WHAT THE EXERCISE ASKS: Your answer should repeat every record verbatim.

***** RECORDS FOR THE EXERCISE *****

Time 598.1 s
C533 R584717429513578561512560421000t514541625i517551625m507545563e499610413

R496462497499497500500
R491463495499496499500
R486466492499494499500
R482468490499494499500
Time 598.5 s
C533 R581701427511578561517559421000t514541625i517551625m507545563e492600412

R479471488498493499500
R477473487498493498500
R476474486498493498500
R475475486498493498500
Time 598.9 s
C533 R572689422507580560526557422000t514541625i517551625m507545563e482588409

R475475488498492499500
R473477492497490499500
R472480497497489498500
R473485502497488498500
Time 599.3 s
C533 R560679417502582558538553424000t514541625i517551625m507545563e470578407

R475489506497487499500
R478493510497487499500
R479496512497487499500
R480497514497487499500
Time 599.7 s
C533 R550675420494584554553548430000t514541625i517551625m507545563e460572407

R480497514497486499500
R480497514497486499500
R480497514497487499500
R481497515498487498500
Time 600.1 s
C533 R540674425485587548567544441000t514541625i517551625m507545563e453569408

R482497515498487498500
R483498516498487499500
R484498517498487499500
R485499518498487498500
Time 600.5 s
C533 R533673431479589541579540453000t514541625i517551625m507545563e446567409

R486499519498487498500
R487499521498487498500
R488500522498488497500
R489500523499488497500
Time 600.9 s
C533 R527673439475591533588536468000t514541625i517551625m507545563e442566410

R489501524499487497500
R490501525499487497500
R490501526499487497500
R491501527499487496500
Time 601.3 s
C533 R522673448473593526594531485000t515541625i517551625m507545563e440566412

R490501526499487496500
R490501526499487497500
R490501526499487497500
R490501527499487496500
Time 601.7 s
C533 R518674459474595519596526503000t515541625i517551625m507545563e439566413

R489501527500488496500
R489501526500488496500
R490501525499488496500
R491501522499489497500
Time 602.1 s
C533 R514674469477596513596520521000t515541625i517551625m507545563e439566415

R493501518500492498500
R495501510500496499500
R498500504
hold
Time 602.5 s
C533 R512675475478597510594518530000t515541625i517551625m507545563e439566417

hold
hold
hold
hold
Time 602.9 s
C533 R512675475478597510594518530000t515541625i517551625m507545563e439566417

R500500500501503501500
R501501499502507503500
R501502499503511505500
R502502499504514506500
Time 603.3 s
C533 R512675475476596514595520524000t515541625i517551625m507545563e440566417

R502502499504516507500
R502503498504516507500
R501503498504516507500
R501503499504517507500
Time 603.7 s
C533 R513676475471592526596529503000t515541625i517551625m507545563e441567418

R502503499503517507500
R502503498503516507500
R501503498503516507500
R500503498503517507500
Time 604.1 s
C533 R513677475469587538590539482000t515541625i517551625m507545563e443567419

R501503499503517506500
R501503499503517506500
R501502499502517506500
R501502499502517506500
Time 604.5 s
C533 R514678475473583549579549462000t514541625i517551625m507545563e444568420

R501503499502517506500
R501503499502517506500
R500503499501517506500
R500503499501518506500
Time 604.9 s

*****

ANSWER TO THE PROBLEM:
Time 598.1 s
C533 R584717429513578561512560421000t514541625i517551625m507545563e499610413

R496462497499497500500
R491463495499496499500
R486466492499494499500
R482468490499494499500
Time 598.5 s
C533 R581701427511578561517559421000t514541625i517551625m507545563e492600412

R479471488498493499500
R477473487498493498500
R476474486498493498500
R475475486498493498500
Time 598.9 s
C533 R572689422507580560526557422000t514541625i517551625m507545563e482588409

R475475488498492499500
R473477492497490499500
R472480497497489498500
R473485502497488498500
Time 599.3 s
C533 R560679417502582558538553424000t514541625i517551625m507545563e470578407

R475489506497487499500
R478493510497487499500
R479496512497487499500
R480497514497487499500
Time 599.7 s
C533 R550675420494584554553548430000t514541625i517551625m507545563e460572407

R480497514497486499500
R480497514497486499500
R480497514497487499500
R481497515498487498500
Time 600.1 s
C533 R540674425485587548567544441000t514541625i517551625m507545563e453569408

R482497515498487498500
R483498516498487499500
R484498517498487499500
R485499518498487498500
Time 600.5 s
C533 R533673431479589541579540453000t514541625i517551625m507545563e446567409

R486499519498487498500
R487499521498487498500
R488500522498488497500
R489500523499488497500
Time 600.9 s
C533 R527673439475591533588536468000t514541625i517551625m507545563e442566410

R489501524499487497500
R490501525499487497500
R490501526499487497500
R491501527499487496500
Time 601.3 s
C533 R522673448473593526594531485000t515541625i517551625m507545563e440566412

R490501526499487496500
R490501526499487497500
R490501526499487497500
R490501527499487496500
Time 601.7 s
C533 R518674459474595519596526503000t515541625i517551625m507545563e439566413

R489501527500488496500
R489501526500488496500
R490501525499488496500
R491501522499489497500
Time 602.1 s
C533 R514674469477596513596520521000t515541625i517551625m507545563e439566415

R493501518500492498500
R495501510500496499500
R498500504
hold
Time 602.5 s
C533 R512675475478597510594518530000t515541625i517551625m507545563e439566417

hold
hold
hold
hold
Time 602.9 s
C533 R512675475478597510594518530000t515541625i517551625m507545563e439566417

R500500500501503501500
R501501499502507503500
R501502499503511505500
R502502499504514506500
Time 603.3 s
C533 R512675475476596514595520524000t515541625i517551625m507545563e440566417

R502502499504516507500
R502503498504516507500
R501503498504516507500
R501503499504517507500
Time 603.7 s
C533 R513676475471592526596529503000t515541625i517551625m507545563e441567418

R502503499503517507500
R502503498503516507500
R501503498503516507500
R500503498503517507500
Time 604.1 s
C533 R513677475469587538590539482000t515541625i517551625m507545563e443567419

R501503499503517506500
R501503499503517506500
R501502499502517506500
R501502499502517506500
Time 604.5 s
C533 R514678475473583549579549462000t514541625i517551625m507545563e444568420

R501503499502517506500
R501503499502517506500
R500503499501517506500
R500503499501518506500
Time 604.9 s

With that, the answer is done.